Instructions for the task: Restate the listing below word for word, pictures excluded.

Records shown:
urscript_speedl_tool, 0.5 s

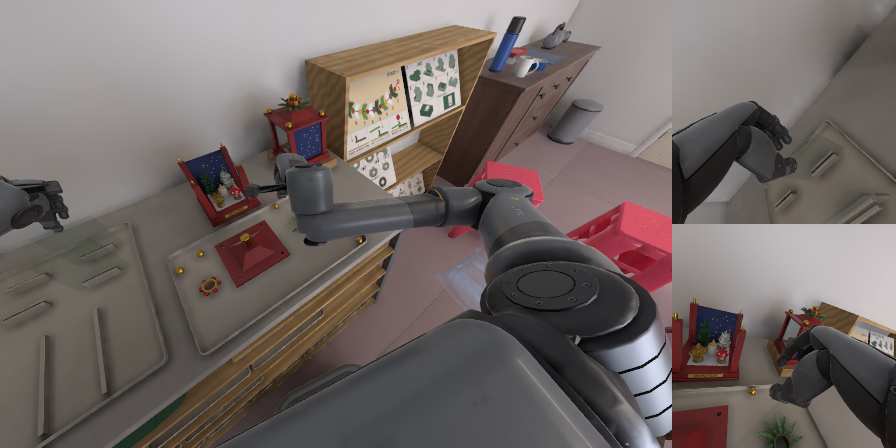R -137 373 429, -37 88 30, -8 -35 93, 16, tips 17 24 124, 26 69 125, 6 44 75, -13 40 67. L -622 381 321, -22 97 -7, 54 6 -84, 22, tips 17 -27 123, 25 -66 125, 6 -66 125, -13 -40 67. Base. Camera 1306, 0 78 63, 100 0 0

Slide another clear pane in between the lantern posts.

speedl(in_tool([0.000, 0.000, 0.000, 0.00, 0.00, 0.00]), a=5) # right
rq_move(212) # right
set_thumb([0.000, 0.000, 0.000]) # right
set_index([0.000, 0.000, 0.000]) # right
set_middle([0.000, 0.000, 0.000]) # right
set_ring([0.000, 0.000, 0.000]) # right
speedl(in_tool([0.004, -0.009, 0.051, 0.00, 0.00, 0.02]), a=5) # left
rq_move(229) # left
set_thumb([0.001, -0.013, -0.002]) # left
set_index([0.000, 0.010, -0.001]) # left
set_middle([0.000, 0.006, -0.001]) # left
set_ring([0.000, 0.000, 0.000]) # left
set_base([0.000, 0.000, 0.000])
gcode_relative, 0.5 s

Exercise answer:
urscript_speedl_tool, 0.5 s

R -137 373 429, -37 88 30, -8 -35 93, 16, tips 17 24 124, 26 69 125, 6 44 75, -13 40 67. L -622 381 321, -22 97 -7, 54 6 -84, 22, tips 17 -27 123, 25 -66 125, 6 -66 125, -13 -40 67. Base. Camera 1306, 0 78 63, 100 0 0

Slide another clear pane in between the lantern posts.

speedl(in_tool([0.000, 0.000, 0.000, 0.00, 0.00, 0.00]), a=5) # right
rq_move(212) # right
set_thumb([0.000, 0.000, 0.000]) # right
set_index([0.000, 0.000, 0.000]) # right
set_middle([0.000, 0.000, 0.000]) # right
set_ring([0.000, 0.000, 0.000]) # right
speedl(in_tool([0.004, -0.009, 0.051, 0.00, 0.00, 0.02]), a=5) # left
rq_move(229) # left
set_thumb([0.001, -0.013, -0.002]) # left
set_index([0.000, 0.010, -0.001]) # left
set_middle([0.000, 0.006, -0.001]) # left
set_ring([0.000, 0.000, 0.000]) # left
set_base([0.000, 0.000, 0.000])
gcode_relative, 0.5 s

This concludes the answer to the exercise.